Il presidente del Consiglio più amato dagli italiani oggi rischia di passar di moda. Come i pantaloni a zampa di elefante, ma loro possono tornare sulla cresta dell’onda, perché nell’abbigliamento i gusti sono ciclici.
In politica le regole sono diverse, così Giuseppe Conte potrebbe finire sommerso dalla stessa onda che, nella primavera scorsa, lo aveva portato ad essere il politico più apprezzato dai cittadini-elettori. Per giunta a palazzo Chigi si avvertono alcuni scricchiolii, la maggioranza che sostiene l’esecutivo non riesce più a cantare in coro, come auspicato dal capo dello Stato Mattarella.
Certo, pensare di disciplinare Matteo Renzi è come cercare di fermare il vento con le mani, di svuotare il mare con un secchiello. Ma il problema non è tanto l’ex ragazzo di Rignano sull’Arno, quanto la lotta politica a bassa intensità fra Cinque stelle e Pd. Il tormentone Mes - gli ormai famosi 37miliardi che l’Europa potrebbe assicurare per il comparto sanitario - dimostra che la battaglia per la leadership nel governo è viva, al pari del coronavirus.

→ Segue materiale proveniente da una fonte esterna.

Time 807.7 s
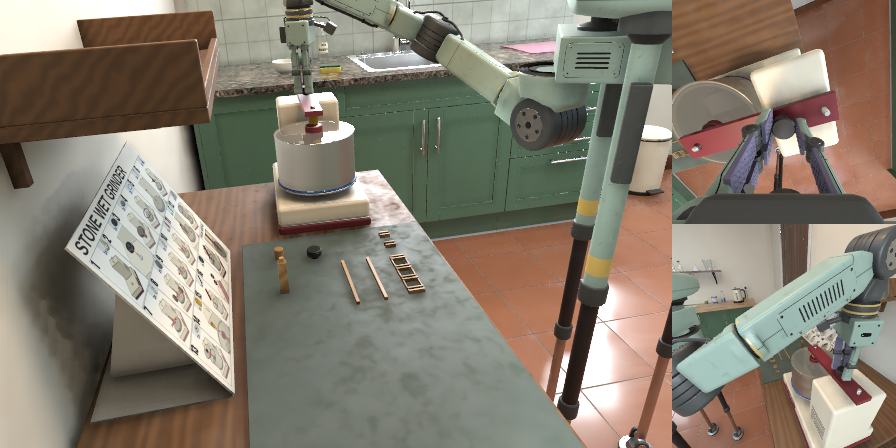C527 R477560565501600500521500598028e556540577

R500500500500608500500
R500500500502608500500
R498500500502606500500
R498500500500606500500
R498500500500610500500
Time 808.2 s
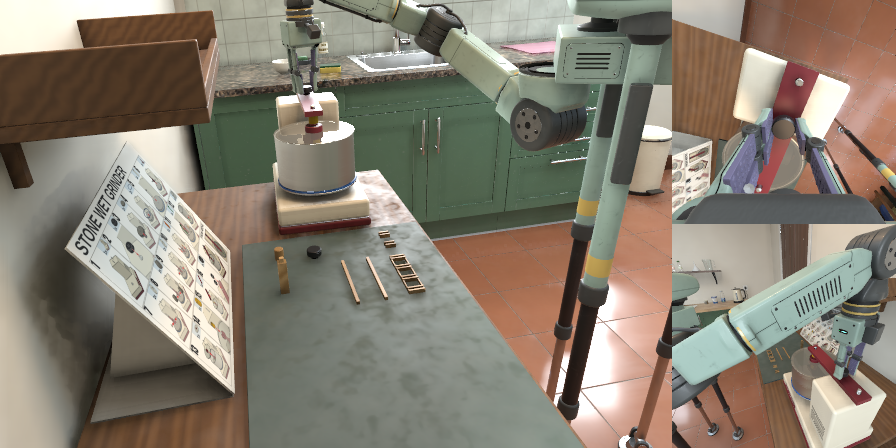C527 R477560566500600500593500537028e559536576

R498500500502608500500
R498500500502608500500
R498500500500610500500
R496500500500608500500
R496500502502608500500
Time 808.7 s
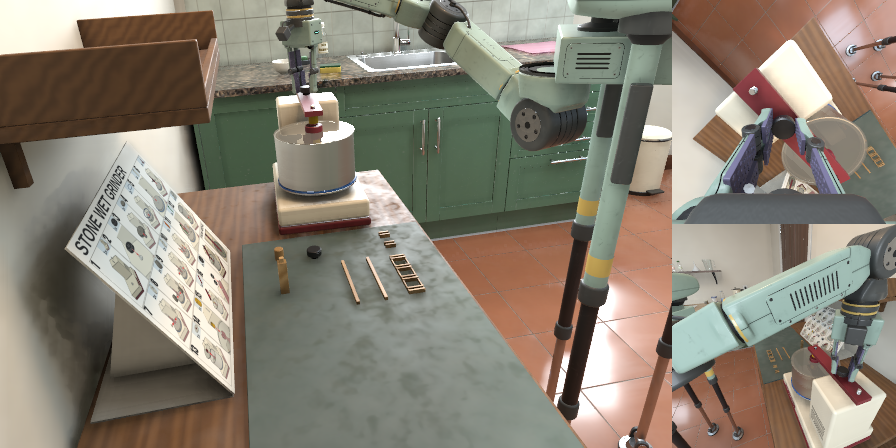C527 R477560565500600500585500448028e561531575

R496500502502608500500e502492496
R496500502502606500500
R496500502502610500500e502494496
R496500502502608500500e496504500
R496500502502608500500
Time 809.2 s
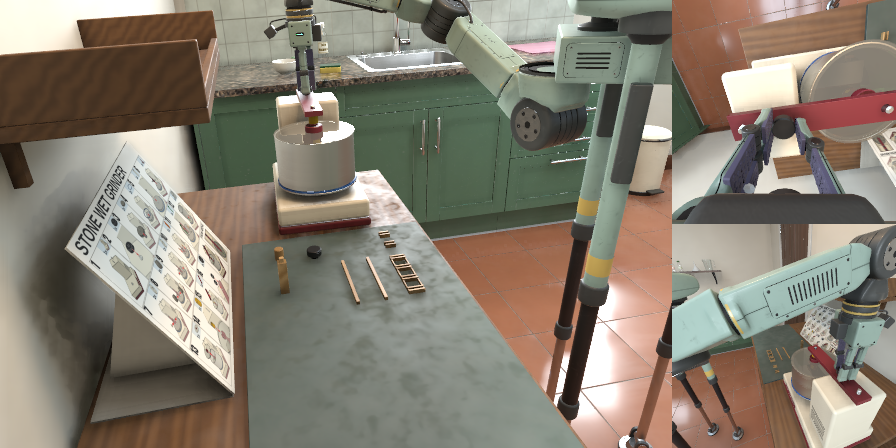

E così sulla fragilità di fondo del secondo governo Conte, hanno ripreso a soffiare i venti tempestosi del Covid. Che fretta c’era, maledetto autunno. Stretti fra l’uscio di un sistema economico (ancor prima che sociale) da salvaguardare, e il muro della pandemia, Conte e i suoi ministri hanno dovuto imboccare il tortuoso sentiero dei decreti restrittivi ma non troppo. Avanti con giudizio, adelante con juicio come scriveva Alessandro Manzoni.
Ma questa volta l’oste con cui bisogna fare i conti è un paese arrabbiato perché, alla fine della fiera, nemmeno il virus è riuscito a scalfire un sistema dove troppe e troppo forti sono le disuguaglianze. E la risposta non può certo arrivare da un’opposizione di destra, che alla prova dei fatti è incapace di proporre qualcosa di diverso. Ben lo sa l’Europa che subito dopo l’ultimo decreto della discordia si è precipitata ad assicurare aiuti miliardari all’Italia.